Performance comparée entre Nvidia et Intel (base 100 au 31/05/2019)
Source : Bloomberg, au 30/05/2024
Dans le cadre d’une gestion active, le gérant permet de limiter l’incidence de certains biais et d’avoir une analyse plus fine, notamment sur les thèmes environnementaux, sociaux et de gouvernance d’entreprise
Les humains agissent selon des comportements relativement rationnels qui peuvent être affectés par leurs
instincts et émotions. Daniel Kanheman, prix Nobel d’économie en 2002, est le père du courant de pensée de la
finance comportementale. Son livre Système 1 / Système 2 : les deux vitesses de la pensée
a eu un impact très important dans la compréhension et l’intégration des biais comportementaux dans les théories
économiques. Parmi ces comportements, nous pouvons citer le biais de sur-confiance (les opérateurs ont la conviction
qu’ils ont des informations privilégiées que les autres agents n’ont pas), le biais d’ancrage (espérer un point bas
/ haut du titre avant de réaliser une opération) ou l’effet moutonnier (répliquer les décisions d’investissement les
plus répandues sur le marché). Lorsque des investissements sont réalisés en gestion passive, alors les biais comportementaux
ne peuvent être contrôlés et l’investisseur s’expose à une logique de flux qui peut être néfaste à ses placements.
Les professionnels de l’investissement connaissent bien ces biais ; ils sont en mesure de les contrôler et d’en tirer profit via leurs décisions de gestion.

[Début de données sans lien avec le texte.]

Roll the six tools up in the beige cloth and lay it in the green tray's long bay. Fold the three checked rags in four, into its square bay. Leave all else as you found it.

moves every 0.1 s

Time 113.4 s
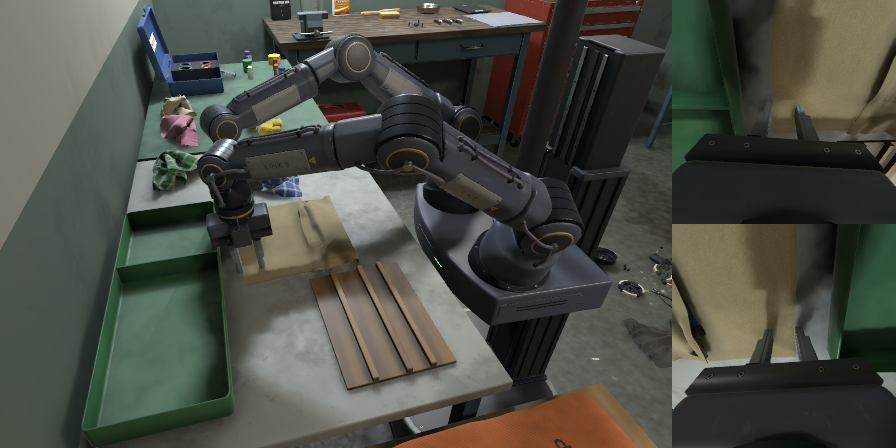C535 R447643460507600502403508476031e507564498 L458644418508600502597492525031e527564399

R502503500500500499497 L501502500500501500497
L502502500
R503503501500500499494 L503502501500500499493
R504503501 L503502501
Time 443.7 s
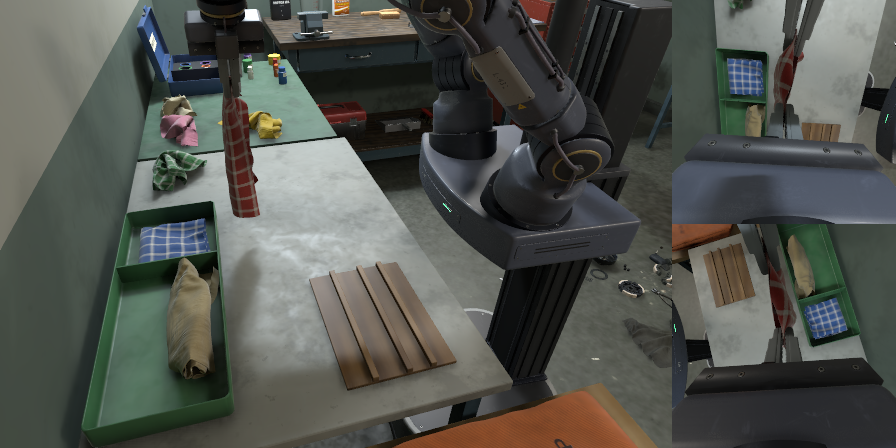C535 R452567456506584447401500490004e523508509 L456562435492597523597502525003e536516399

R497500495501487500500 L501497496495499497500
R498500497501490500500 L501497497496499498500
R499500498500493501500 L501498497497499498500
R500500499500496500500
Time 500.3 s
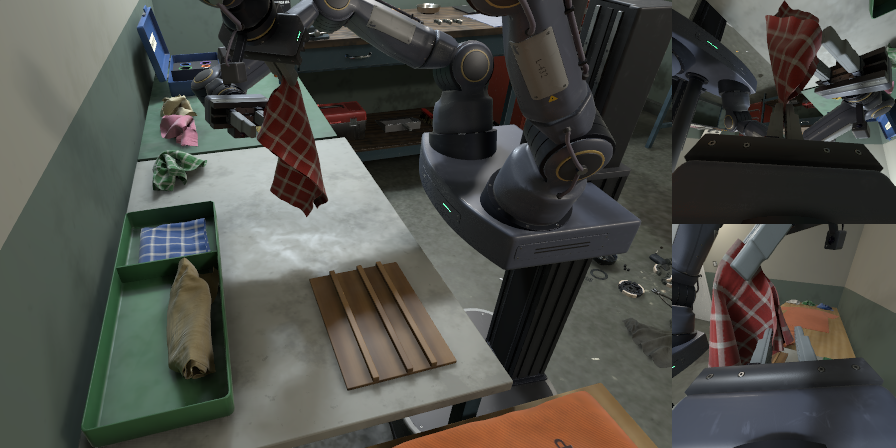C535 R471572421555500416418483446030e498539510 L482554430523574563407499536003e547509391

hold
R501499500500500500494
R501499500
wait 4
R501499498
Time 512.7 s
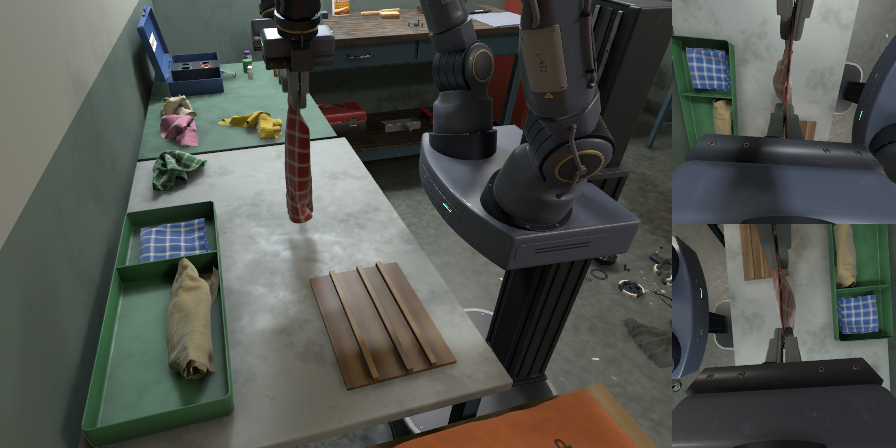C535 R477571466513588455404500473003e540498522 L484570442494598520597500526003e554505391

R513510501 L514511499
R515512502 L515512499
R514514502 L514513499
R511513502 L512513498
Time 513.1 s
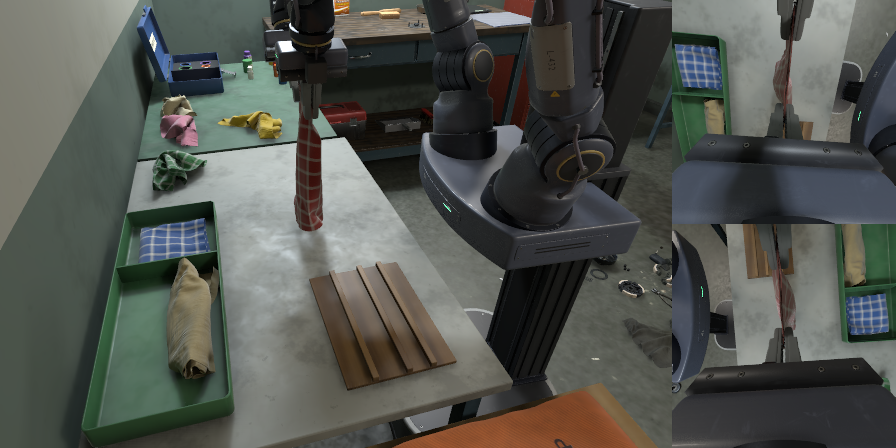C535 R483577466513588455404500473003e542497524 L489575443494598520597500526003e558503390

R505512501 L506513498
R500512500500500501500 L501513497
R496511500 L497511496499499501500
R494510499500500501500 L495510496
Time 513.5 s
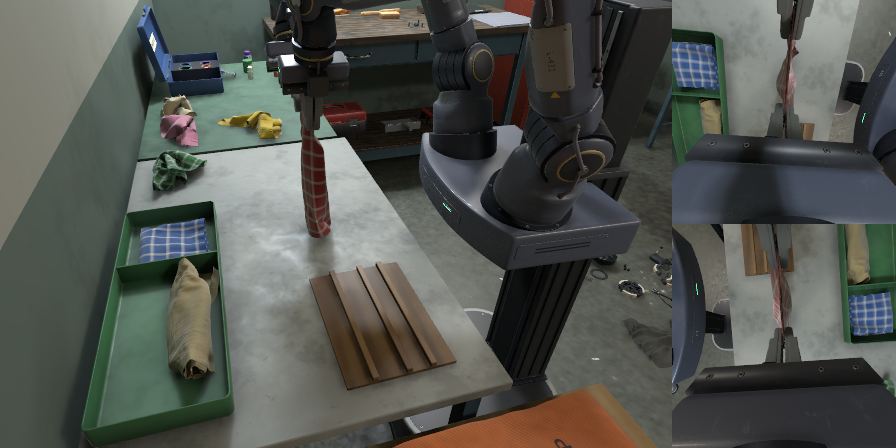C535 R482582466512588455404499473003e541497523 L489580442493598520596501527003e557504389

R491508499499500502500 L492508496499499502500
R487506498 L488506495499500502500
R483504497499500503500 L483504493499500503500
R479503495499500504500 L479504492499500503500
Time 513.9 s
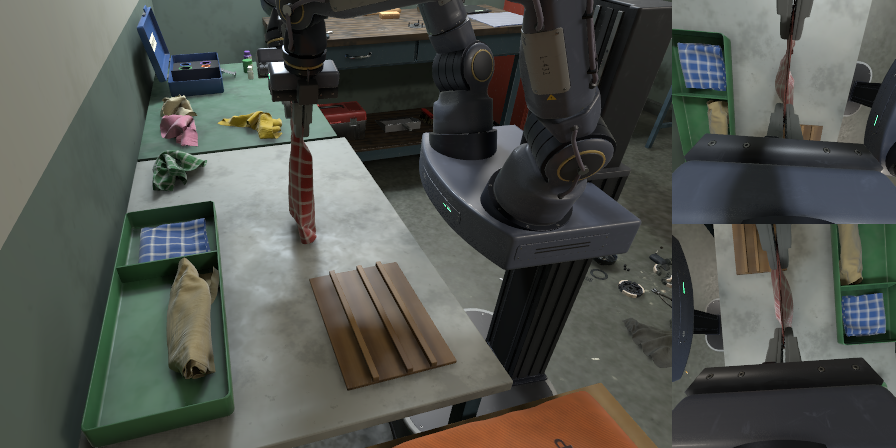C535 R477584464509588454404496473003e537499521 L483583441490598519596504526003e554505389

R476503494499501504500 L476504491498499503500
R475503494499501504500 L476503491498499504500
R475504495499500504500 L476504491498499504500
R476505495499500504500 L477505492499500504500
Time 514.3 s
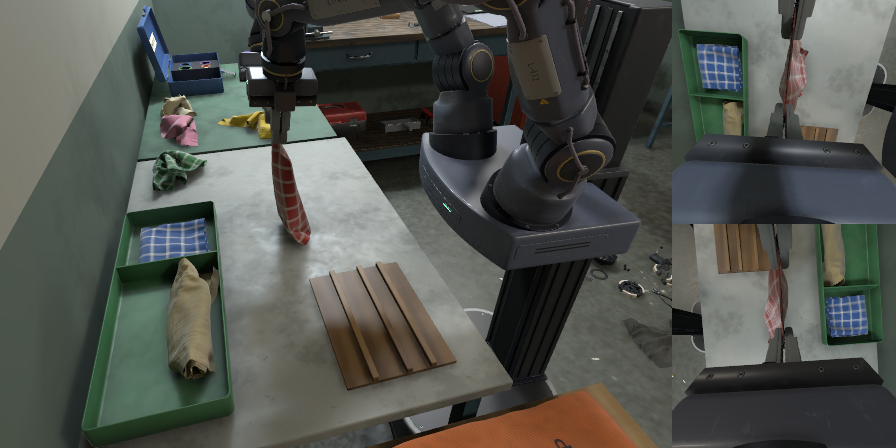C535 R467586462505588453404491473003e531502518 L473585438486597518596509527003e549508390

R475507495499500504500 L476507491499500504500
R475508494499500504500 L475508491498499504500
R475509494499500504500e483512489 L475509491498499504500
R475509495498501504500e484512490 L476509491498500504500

De plus, les investissements ESG prennent de plus en plus de place dans les réflexions d’investissement ; le
stock-picking permet ainsi d’orienter les flux vers les sociétés qui répondent aux critères extra-financiers
sélectionnés, ce qui à terme et en fonction des investissements considérés est susceptible d’avoir un impact sur les orientations et
décisions prises par les groupes concernés. Certes, il est aujourd’hui possible d’investir dans des ETFs qui regroupent un
ensemble de valeurs avec de « bonnes notes » ESG : BlackRock propose, par exemple, son ETF Developed World ESG,
qui regroupe une centaine de sociétés de différents pays développés avec des notes ESG jugées correctes. Cette
approche quantitative de l’ESG pour la gestion passive s’appuie sur un système de notes attribuées par des
agences de notation externes, mais ne permet pas d’aller suffisamment en profondeur : à fin mai 2024, l’ETF
cité précédemment contenait, par exemple, des parts de la société américaine Meta Platforms, la société mère de
Facebook et d’Instagram qui est au cœur de nombreuses polémiques ESG (fuite de données utilisateur sensibles, pratiques
anticoncurrentielles, problème d’addiction aux réseau sociaux, etc.)
L’analyse ESG au cas par cas, de manière dynamique, n’est possible qu’en gestion active
Source : Banque Transatlantique
La gestion passive a ainsi indéniablement des atouts : elle est facile d’accès pour les petits épargnants et est a priori peu coûteuse. Elle ne permet néanmoins pas de jouer le rôle de garant de l’équilibre des marchés financiers en revalorisant/dévalorisant des titres qui le méritent ; elle ne permet pas non plus d’éviter les biais de comportement. Par ailleurs, comme un ETF investit sur l’ensemble d’un indice, il n’immunise pas l’investisseur contre l’exposition aux pires performances et l’empêchera de facto de surperformer son indice de comparaison. Enfin, à ce stade, seule la gestion active semble calibrée pour appréhender de manière granulaire les caractéristiques environnementales, sociales et de gouvernance d’une société.
Achevé de rédiger le 12/07/2024 par Anthony Durupt, gérant de portefeuilles.